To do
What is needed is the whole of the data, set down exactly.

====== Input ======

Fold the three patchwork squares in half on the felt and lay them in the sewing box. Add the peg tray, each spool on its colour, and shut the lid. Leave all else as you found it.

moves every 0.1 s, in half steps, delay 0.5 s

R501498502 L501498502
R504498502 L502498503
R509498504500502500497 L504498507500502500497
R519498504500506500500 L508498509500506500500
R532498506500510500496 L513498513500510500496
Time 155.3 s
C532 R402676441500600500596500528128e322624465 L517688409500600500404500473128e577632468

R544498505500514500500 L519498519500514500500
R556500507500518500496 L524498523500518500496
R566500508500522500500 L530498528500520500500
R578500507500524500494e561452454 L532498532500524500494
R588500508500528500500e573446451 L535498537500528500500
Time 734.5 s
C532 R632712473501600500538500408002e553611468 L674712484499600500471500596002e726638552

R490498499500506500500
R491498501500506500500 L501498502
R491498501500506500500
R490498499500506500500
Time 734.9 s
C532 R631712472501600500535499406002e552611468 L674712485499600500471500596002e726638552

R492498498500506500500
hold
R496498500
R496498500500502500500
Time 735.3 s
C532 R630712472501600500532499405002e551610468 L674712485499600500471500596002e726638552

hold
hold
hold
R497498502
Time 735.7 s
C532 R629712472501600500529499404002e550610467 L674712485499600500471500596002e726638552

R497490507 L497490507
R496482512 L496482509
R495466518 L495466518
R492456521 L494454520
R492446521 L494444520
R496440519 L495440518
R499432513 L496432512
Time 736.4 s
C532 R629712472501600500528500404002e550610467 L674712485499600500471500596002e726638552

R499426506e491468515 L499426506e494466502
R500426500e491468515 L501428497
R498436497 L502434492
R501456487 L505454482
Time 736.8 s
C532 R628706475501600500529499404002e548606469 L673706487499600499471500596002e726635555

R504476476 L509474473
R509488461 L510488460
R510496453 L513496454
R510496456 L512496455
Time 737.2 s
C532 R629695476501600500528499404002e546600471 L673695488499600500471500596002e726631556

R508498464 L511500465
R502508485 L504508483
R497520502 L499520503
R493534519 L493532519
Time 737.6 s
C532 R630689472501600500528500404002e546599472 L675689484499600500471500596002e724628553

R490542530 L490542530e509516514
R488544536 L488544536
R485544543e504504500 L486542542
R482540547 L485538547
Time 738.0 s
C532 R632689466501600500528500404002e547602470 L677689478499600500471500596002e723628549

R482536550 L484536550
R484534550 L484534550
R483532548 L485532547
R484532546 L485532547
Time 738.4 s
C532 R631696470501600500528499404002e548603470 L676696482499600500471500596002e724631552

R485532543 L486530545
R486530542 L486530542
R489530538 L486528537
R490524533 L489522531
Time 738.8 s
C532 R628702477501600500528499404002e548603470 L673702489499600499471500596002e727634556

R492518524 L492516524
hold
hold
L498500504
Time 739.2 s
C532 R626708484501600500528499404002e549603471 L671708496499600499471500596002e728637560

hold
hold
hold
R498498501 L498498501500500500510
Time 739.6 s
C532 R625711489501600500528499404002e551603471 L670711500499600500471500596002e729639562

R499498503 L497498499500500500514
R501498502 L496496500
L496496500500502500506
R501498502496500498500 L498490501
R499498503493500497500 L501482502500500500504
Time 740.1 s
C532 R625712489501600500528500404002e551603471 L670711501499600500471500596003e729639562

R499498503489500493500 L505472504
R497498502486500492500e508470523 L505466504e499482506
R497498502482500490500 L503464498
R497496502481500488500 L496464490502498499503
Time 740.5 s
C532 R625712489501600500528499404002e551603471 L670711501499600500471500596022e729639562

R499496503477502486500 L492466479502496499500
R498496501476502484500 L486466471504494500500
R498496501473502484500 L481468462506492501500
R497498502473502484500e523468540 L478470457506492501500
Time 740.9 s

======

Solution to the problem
Fold the three patchwork squares in half on the felt and lay them in the sewing box. Add the peg tray, each spool on its colour, and shut the lid. Leave all else as you found it.

moves every 0.1 s, in half steps, delay 0.5 s

R501498502 L501498502
R504498502 L502498503
R509498504500502500497 L504498507500502500497
R519498504500506500500 L508498509500506500500
R532498506500510500496 L513498513500510500496
Time 155.3 s
C532 R402676441500600500596500528128e322624465 L517688409500600500404500473128e577632468

R544498505500514500500 L519498519500514500500
R556500507500518500496 L524498523500518500496
R566500508500522500500 L530498528500520500500
R578500507500524500494e561452454 L532498532500524500494
R588500508500528500500e573446451 L535498537500528500500
Time 734.5 s
C532 R632712473501600500538500408002e553611468 L674712484499600500471500596002e726638552

R490498499500506500500
R491498501500506500500 L501498502
R491498501500506500500
R490498499500506500500
Time 734.9 s
C532 R631712472501600500535499406002e552611468 L674712485499600500471500596002e726638552

R492498498500506500500
hold
R496498500
R496498500500502500500
Time 735.3 s
C532 R630712472501600500532499405002e551610468 L674712485499600500471500596002e726638552

hold
hold
hold
R497498502
Time 735.7 s
C532 R629712472501600500529499404002e550610467 L674712485499600500471500596002e726638552

R497490507 L497490507
R496482512 L496482509
R495466518 L495466518
R492456521 L494454520
R492446521 L494444520
R496440519 L495440518
R499432513 L496432512
Time 736.4 s
C532 R629712472501600500528500404002e550610467 L674712485499600500471500596002e726638552

R499426506e491468515 L499426506e494466502
R500426500e491468515 L501428497
R498436497 L502434492
R501456487 L505454482
Time 736.8 s
C532 R628706475501600500529499404002e548606469 L673706487499600499471500596002e726635555

R504476476 L509474473
R509488461 L510488460
R510496453 L513496454
R510496456 L512496455
Time 737.2 s
C532 R629695476501600500528499404002e546600471 L673695488499600500471500596002e726631556

R508498464 L511500465
R502508485 L504508483
R497520502 L499520503
R493534519 L493532519
Time 737.6 s
C532 R630689472501600500528500404002e546599472 L675689484499600500471500596002e724628553

R490542530 L490542530e509516514
R488544536 L488544536
R485544543e504504500 L486542542
R482540547 L485538547
Time 738.0 s
C532 R632689466501600500528500404002e547602470 L677689478499600500471500596002e723628549

R482536550 L484536550
R484534550 L484534550
R483532548 L485532547
R484532546 L485532547
Time 738.4 s
C532 R631696470501600500528499404002e548603470 L676696482499600500471500596002e724631552

R485532543 L486530545
R486530542 L486530542
R489530538 L486528537
R490524533 L489522531
Time 738.8 s
C532 R628702477501600500528499404002e548603470 L673702489499600499471500596002e727634556

R492518524 L492516524
hold
hold
L498500504
Time 739.2 s
C532 R626708484501600500528499404002e549603471 L671708496499600499471500596002e728637560

hold
hold
hold
R498498501 L498498501500500500510
Time 739.6 s
C532 R625711489501600500528499404002e551603471 L670711500499600500471500596002e729639562

R499498503 L497498499500500500514
R501498502 L496496500
L496496500500502500506
R501498502496500498500 L498490501
R499498503493500497500 L501482502500500500504
Time 740.1 s
C532 R625712489501600500528500404002e551603471 L670711501499600500471500596003e729639562

R499498503489500493500 L505472504
R497498502486500492500e508470523 L505466504e499482506
R497498502482500490500 L503464498
R497496502481500488500 L496464490502498499503
Time 740.5 s
C532 R625712489501600500528499404002e551603471 L670711501499600500471500596022e729639562

R499496503477502486500 L492466479502496499500
R498496501476502484500 L486466471504494500500
R498496501473502484500 L481468462506492501500
R497498502473502484500e523468540 L478470457506492501500
Time 740.9 s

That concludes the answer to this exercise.